Thank you Elaine. It was a softening like your mother’s that I yearned for. It took a while for me to get over the fact that it would never happen, but rather than spend the rest of my life living with bitterness, I decided to move on and become the person I wanted to be.
Elaine, no wonder you have become such an expert in the psychology and spirituality surrounding grief. You have lived through the negative impact of assimilated, unacknowledged grief. I’m not sure I knew, or remembered, that part of your own story. Thanks for sharing it here.
Joan, I continue to be in awe of your courage and resilience as I learn more of your life story. Knowing that there was a better way for you, believing that forgiveness is a gift we give ourselves, learning that there was a label that would help you understand — all have brought you here today. And I’m so glad to know you. Congratulations dear one. (and thank you, Shirley)
Thank you for this, Joan and Shirley. I am knee deep in writing my painful Memoir (at age 54) and dealing with much unresolved anger towards both parents I love your line ‘I decided to move on and become the person I wanted to be.’ I look forward to reading your story.
Thank you, Michelle. While I was writing my memoir the unresolved became resolved by my understanding that I couldn’t change my story or my parents. I had to let go of blame and accept what I had been given.

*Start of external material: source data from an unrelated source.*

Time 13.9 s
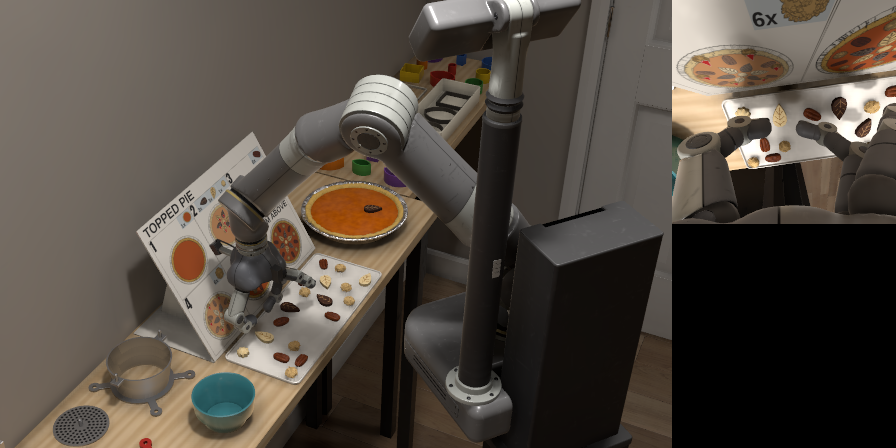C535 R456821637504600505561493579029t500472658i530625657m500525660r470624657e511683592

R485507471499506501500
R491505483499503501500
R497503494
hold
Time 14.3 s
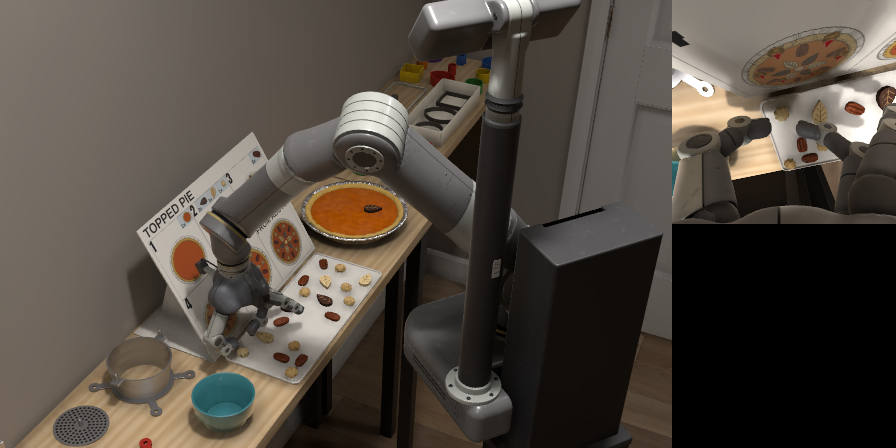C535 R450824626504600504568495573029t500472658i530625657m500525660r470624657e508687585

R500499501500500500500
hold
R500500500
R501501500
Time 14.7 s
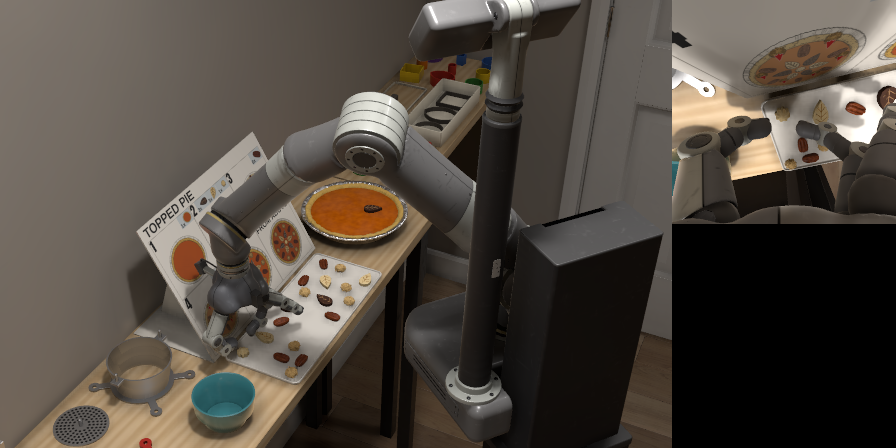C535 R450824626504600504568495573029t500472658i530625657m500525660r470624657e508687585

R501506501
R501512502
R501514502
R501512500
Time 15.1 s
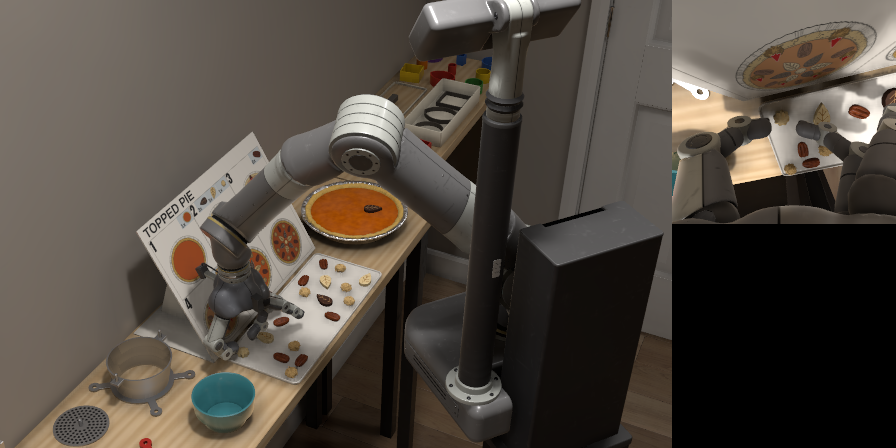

I hope your writing gets easier for you.
Hi Michelle, Joan and I both know how much work it is to write a memoir–even without a history of trauma. But Joan knows better than I what you are going through right now. One of the things Joan did was expand the frame of the narrative. That gave her control in writing that she didn’t often have in life when dealing with her mother.
Shirley, thank you so much for sharing your friend Joan’s story. Joan, you are liken to a Phoenix,you rise from the ashes. You now choose to rise each morning, taking great solace, comfort, peace. You have decided on how to start your day and to change the way you think about your day.
How does one define the quality of life at what ever age you are at? I think, as you said, is to learn along the way, to seek help and insight, and to face this day, and the days that lay ahead with curiosity and wonder.
I will be adding Joan’s book to my ‘must read’ list.
June, your poetic description of Joan’s choice to live each day positively shows me you are one of our kindred spirits. We are phoenixes who rise every day and start again to experience fully the gift of life.
June, You have made my day! I have a lot to live up to. On occasion rising to greet the day with taking “great solace, comfort, peace,” is difficult. But I try my best even when I’m feeling low to live each day positively, as if it were my last. Thank you so much for your kind words!